The key insight is that memory bandwidth — not compute — is the actual bottleneck in most inference workloads. Coding agents guided by Skills can generate kernels that increase arithmetic intensity: performing more math per read/write cycle to keep GPUs warm. This directly reduces serving cost.
How do you set up a coding agent to write CUDA kernels?
Start by defining your hardware profile. Identify the exact GPU generation (H100, A100, etc.), CUDA version, and software stack. Check the Hugging Face Kernels Hub repo for existing compatible kernels — low-hanging speedup fruit often exists for specific hardware pairings.

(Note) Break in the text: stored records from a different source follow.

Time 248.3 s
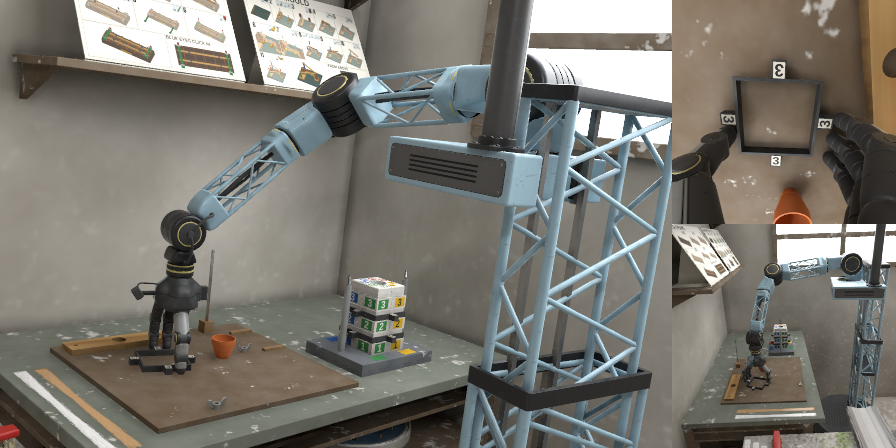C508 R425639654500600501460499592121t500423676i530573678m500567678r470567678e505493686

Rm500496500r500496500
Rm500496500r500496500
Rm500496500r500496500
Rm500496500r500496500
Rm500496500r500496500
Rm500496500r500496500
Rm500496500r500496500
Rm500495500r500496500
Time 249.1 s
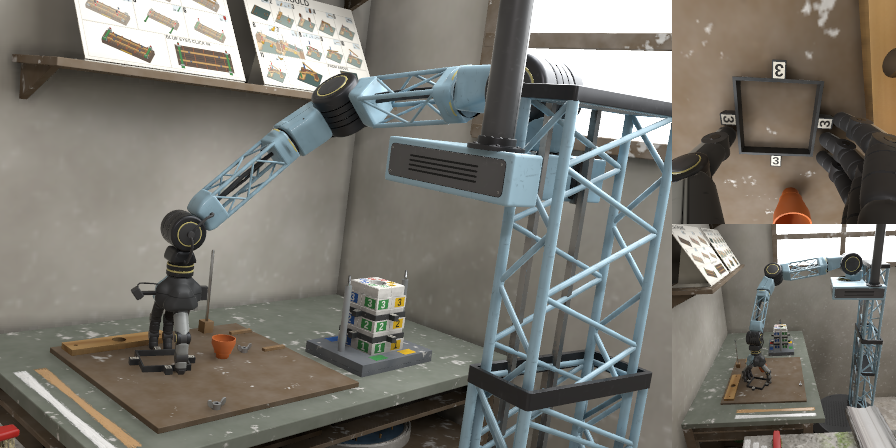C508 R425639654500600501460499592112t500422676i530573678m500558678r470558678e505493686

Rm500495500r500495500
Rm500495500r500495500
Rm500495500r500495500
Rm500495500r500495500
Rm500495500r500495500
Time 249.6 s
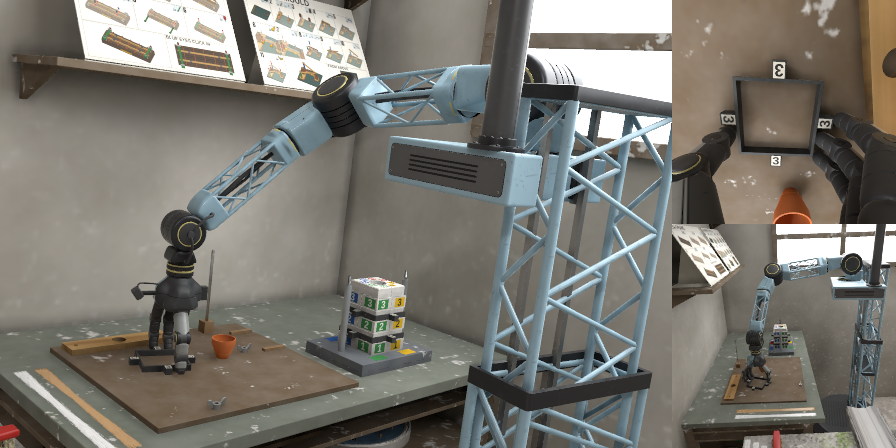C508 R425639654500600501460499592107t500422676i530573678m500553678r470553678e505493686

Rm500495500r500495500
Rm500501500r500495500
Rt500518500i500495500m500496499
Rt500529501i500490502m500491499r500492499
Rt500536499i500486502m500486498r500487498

Next, load or create a Skill file. A kernel-writing Skill should include:
- Reference examples of working CUDA kernels for similar operations
- Benchmarking scripts that measure inference speedup
- Test scripts for correctness validation
- Hardware-specific patterns and notes
This converts the agent's task from zero-shot (guessing) to few-shot (guided by examples). The quality difference is substantial.

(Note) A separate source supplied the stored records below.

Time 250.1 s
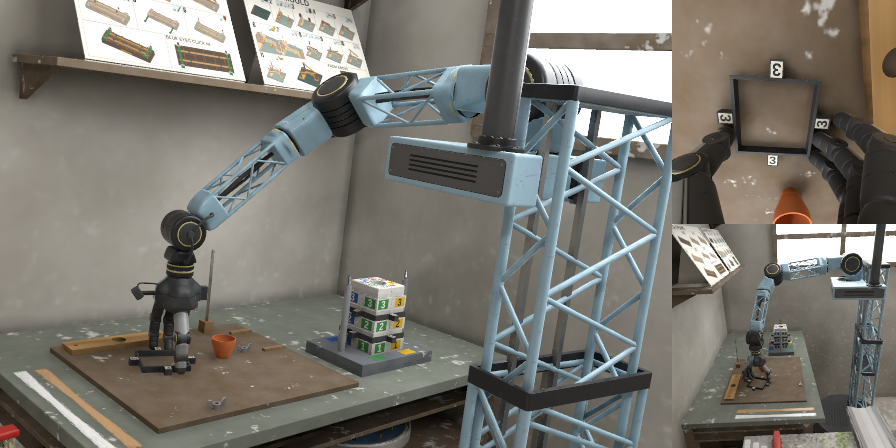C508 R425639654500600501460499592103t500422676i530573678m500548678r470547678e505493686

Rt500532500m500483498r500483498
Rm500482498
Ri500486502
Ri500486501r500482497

Use an interactive, hybrid approach: guide the agent using the Skill, review its kernel output, then benchmark using the Skill's scripts. Configure the kernel's `.toml` file with compatibility metadata so it's reusable on intended hardware.

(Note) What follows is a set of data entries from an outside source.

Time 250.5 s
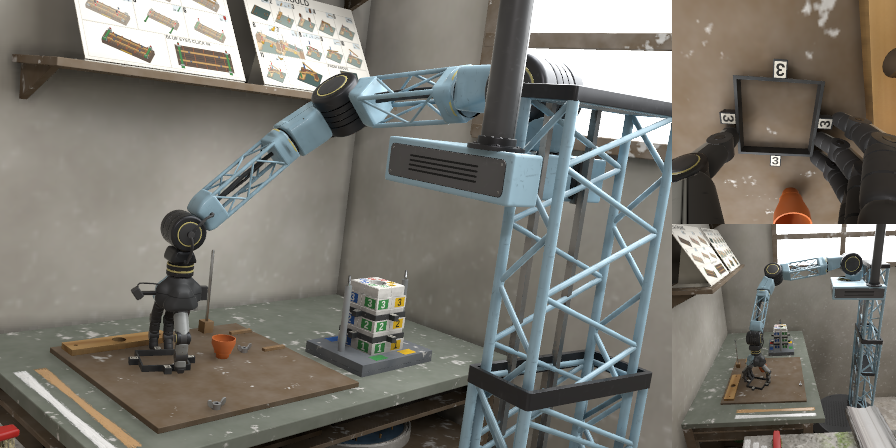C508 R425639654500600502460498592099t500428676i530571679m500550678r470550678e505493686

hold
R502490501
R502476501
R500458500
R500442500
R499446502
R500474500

What's the biggest mistake infra engineers make with agent-written kernels?
Skipping the compatibility matrix. CUDA kernels are hardware-specific — a kernel valid for H100 (sm_90) may silently underperform or fail on A100 (sm_80). Every kernel must have a `.toml` file specifying GPU generation, CUDA version, and library requirements. Without this, you'll deploy kernels that compile but don't deliver the expected speedup on your actual hardware.
The second mistake is assuming compute is the bottleneck. If your agent is optimizing for raw FLOPs without addressing tensor movement patterns, the resulting kernel will leave memory bandwidth underutilized.
How do you validate and share optimized kernels?
Run the benchmarking scripts included in your Skill file. Measure actual inference speedup against the baseline kernel. A 94% speedup on a hardware-specific pairing is a realistic target for well-guided agents.
Use upskill to evaluate whether your Skill produces quality kernels across multiple models and hardware profiles. If accuracy drops on different setups, the Skill needs more diverse examples.
Publish the optimized kernel back to the Hugging Face Hub as a kernel repo with its `.toml` compatibility file. This makes it reusable by your team and by the broader community.
Next step: Check the Hugging Face Kernels repo for existing kernels compatible with your GPU, load the kernel-writing Skill, and run your first agent-guided kernel optimization on your highest-cost inference workload.
// FREQUENTLY ASKED QUESTIONS
How much inference speedup can I expect from agent-written CUDA kernels?
A realistic baseline is around 94% inference speedup on hardware-specific GPU pairings, especially when the model wasn't originally optimized for your target GPU generation. Results depend on correct hardware profiling, the quality of the Skill file's reference examples, and whether the kernel targets arithmetic intensity rather than raw FLOPs.
Do I need to know CUDA to use this framework for kernel optimization?
You need enough CUDA knowledge to evaluate agent output and configure the .toml compatibility file, but the Skill file provides reference examples and benchmarking scripts that reduce the expertise bar. The agent handles the low-level kernel generation; your role is interactive guidance, hardware profiling, and validation.
Can I use this for kernels beyond attention operations?
Yes. The framework applies to any CUDA kernel — attention, matrix multiplication, normalization, custom activation functions. The Skill file should contain reference examples specific to your target operation. The principle of increasing arithmetic intensity to address memory bandwidth bottlenecks applies universally across kernel types.